I’ve been there a hundred times. A late-night, last-minute paper turns into an early morning wrestling match with punctuation, missing articles, type-face manipulation, and margin-setting. The works cited is the last thing I think about — and then I copy and paste that baby right up. Get ‘er done, get ‘er done. The printer starts and finally, I exhale.

Rushing to class fueled by equal parts exhaustion and anxiety, I check my bag literally five times on the way to make sure my time investment didn’t evaporate. And then, the moment comes and those double-spaced pages are gone. There’s nothing finer than the shedding of that paper weight. It’s gone into a shuffle, a stack high in the professor’s arms and no longer a thought. The whole class aspirates in relief. We head to the bars, to our beds. We fire up the grill and call our mommas.

But then, sometimes, disaster strikes. Sometimes, a student can get sloppy.

Sometimes the celebration is cut short by an accusation that can literally end their life.

My best friend is in the middle of his own personal nightmare. A five-page interpretation of a Spanish poem might now prohibit him from getting admitted to medical school. He’s been sanctioned by the academic honor board at his college in South Carolina for academic dishonesty.

The exact charge is plagiarism. His professor is accusing him on account of two missing quotation marks. While the end-of-quote citation was there, the marks were not. In the smoky world of student work, this constitutes fraud.

If he’s convicted, he’ll be given a failing grade plus a different kind of mark on his transcript denoting a dishonest act. In the next six months, after his GREs and MCAT, that transcript will flood the admissions offices of his selected schools. We don’t know what the effect of this kind of mark will have on his future.
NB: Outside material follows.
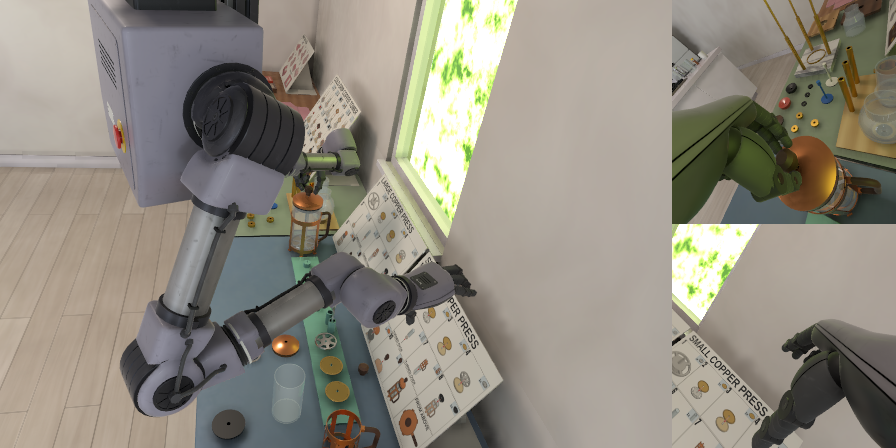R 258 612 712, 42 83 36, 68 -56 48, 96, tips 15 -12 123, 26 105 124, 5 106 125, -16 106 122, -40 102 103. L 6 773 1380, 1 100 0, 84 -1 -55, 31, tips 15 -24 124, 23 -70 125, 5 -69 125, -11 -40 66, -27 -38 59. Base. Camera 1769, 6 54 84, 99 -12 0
I’ve always questioned the validity of the undergraduate student paper. Yes, it takes a remarkable amount of attention and diligence in its creation. Yes, there is value for doing something unpleasant just because you’re told to. But on the other hand, as undergrads, we are not allowed to present theories of our own and a citation for every shred of fact and opinion is required. Paraphrasing is permissible and necessary to move one part of the paper to another but is to be treated differently. The whole process is very formulaic and breaks down to an equation, really, but it takes a while to get the hang of it. The bottom line is this: when you’re dealing with 15 pages on a 15-inch computer screen, things can get very confusing very quickly.

Not “knowing,” is certainly not an excuse, but when a wrong is perceived to have been committed, there’s an immediate backlash. Our professors become police officers. An unspeakable tension erects between the faculty member and the student. Things get ugly, quickly.
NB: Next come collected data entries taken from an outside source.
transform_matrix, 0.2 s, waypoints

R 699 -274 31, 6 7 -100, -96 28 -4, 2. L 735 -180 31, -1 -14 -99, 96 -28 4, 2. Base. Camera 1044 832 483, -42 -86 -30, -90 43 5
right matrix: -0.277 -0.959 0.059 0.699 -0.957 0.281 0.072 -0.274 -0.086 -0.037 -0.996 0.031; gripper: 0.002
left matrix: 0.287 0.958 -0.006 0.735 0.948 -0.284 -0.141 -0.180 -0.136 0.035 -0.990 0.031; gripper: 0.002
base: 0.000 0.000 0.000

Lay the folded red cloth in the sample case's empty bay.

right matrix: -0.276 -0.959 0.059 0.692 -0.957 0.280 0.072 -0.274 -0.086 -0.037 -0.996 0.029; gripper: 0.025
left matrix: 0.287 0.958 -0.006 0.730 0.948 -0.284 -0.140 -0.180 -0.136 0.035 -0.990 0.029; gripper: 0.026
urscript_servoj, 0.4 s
In a world where nobody sits down to piss, we have trust issues. We don’t leave our laptops hanging out, we lock our bikes. But in college, there’s a false sense of trust. The environs of the undergrad are so crib-like at times, we forget the coddling can stop at any minute and the university and its agents can cut our throats.
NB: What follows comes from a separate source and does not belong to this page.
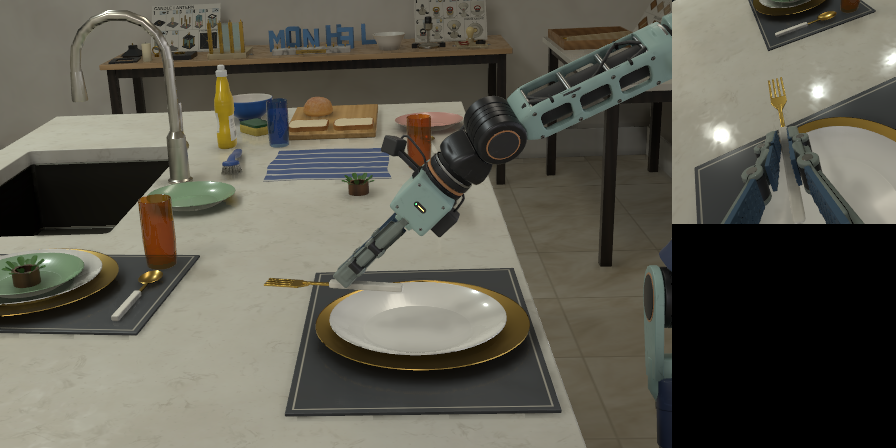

When my friend goes in, there is nothing he can say to make the academic review board to lessen the blow. In most academic-honor university code books, the burden of proof falls to the student. He did it but it was a mistake. All he can ask for is compassion, an element not expressed in the codes.

What’s happening to my friend is unfair but not unlawful. He did gum up a citation by not using the level of precision that was required. But there is a difference between an editing error and an intentional wrong. The question is now whether or not the review board will recognize it. My friend is not asking for special privileges, but only to be treated with compassion and understanding and a chance to correct the mistake. He’s asking for an inch.

When an accountant messes up a report, “good faith” is a valid defense. People make mistakes, but typically only mistakes done knowingly merit severe punishment. For my buddy, the tarnishing of an otherwise immaculate academic record is fatal. If we define our lives by where we put our energy, the erasure of a chance to go on to post-graduate study will end this young man’s life.
But did he do it on purpose? Is he guilty as charged? Did he go slack on this assignment? I don’t know, I can only go on what he tells me. That’s the thing about friends — they’re trusted until proven untrustworthy. Friends will help you move, real friends will help you move a body. There’s hardly a burden of proof. I’ll stand by my homeboy.

So I’ll field his panic-stricken phone calls. I’ll assure him it will fade, that all bleeding eventually stops and that a clean conscience is the cure for his broken heart. This event will eventually become an unpleasant memory. Perhaps the honor board will recognize that he is a good student with an immaculate record, they will give him the benefit of the doubt and realize this was an editing error. But we don’t know. There are no guarantees.

The next week, the faculty of the University of Idaho will open their arms to ten pounds of papers from their classes. Be careful. This is a hostile environment. Cite your quotes and cover your ass. The only person you can trust, in this world of Wikipedia, paragraphs and paraphrases, is yourself.